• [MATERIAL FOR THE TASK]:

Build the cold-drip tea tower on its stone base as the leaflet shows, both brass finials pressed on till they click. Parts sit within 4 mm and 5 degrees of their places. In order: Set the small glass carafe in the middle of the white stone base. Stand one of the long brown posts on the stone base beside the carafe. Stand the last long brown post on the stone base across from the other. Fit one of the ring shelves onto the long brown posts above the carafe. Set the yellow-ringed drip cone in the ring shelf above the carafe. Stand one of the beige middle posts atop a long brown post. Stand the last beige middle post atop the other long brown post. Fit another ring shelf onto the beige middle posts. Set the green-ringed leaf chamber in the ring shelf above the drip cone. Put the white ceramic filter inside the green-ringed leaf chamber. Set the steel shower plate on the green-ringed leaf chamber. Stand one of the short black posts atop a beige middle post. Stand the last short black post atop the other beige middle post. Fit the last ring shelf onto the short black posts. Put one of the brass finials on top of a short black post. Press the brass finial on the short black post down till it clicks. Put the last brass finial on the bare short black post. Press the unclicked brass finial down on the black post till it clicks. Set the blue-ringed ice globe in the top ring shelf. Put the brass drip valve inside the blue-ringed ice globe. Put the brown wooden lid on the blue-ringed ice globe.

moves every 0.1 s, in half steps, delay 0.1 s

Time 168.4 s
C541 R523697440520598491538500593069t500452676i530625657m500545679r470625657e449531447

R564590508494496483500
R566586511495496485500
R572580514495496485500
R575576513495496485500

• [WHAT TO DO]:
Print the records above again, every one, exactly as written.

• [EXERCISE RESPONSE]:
Build the cold-drip tea tower on its stone base as the leaflet shows, both brass finials pressed on till they click. Parts sit within 4 mm and 5 degrees of their places. In order: Set the small glass carafe in the middle of the white stone base. Stand one of the long brown posts on the stone base beside the carafe. Stand the last long brown post on the stone base across from the other. Fit one of the ring shelves onto the long brown posts above the carafe. Set the yellow-ringed drip cone in the ring shelf above the carafe. Stand one of the beige middle posts atop a long brown post. Stand the last beige middle post atop the other long brown post. Fit another ring shelf onto the beige middle posts. Set the green-ringed leaf chamber in the ring shelf above the drip cone. Put the white ceramic filter inside the green-ringed leaf chamber. Set the steel shower plate on the green-ringed leaf chamber. Stand one of the short black posts atop a beige middle post. Stand the last short black post atop the other beige middle post. Fit the last ring shelf onto the short black posts. Put one of the brass finials on top of a short black post. Press the brass finial on the short black post down till it clicks. Put the last brass finial on the bare short black post. Press the unclicked brass finial down on the black post till it clicks. Set the blue-ringed ice globe in the top ring shelf. Put the brass drip valve inside the blue-ringed ice globe. Put the brown wooden lid on the blue-ringed ice globe.

moves every 0.1 s, in half steps, delay 0.1 s

Time 168.4 s
C541 R523697440520598491538500593069t500452676i530625657m500545679r470625657e449531447

R564590508494496483500
R566586511495496485500
R572580514495496485500
R575576513495496485500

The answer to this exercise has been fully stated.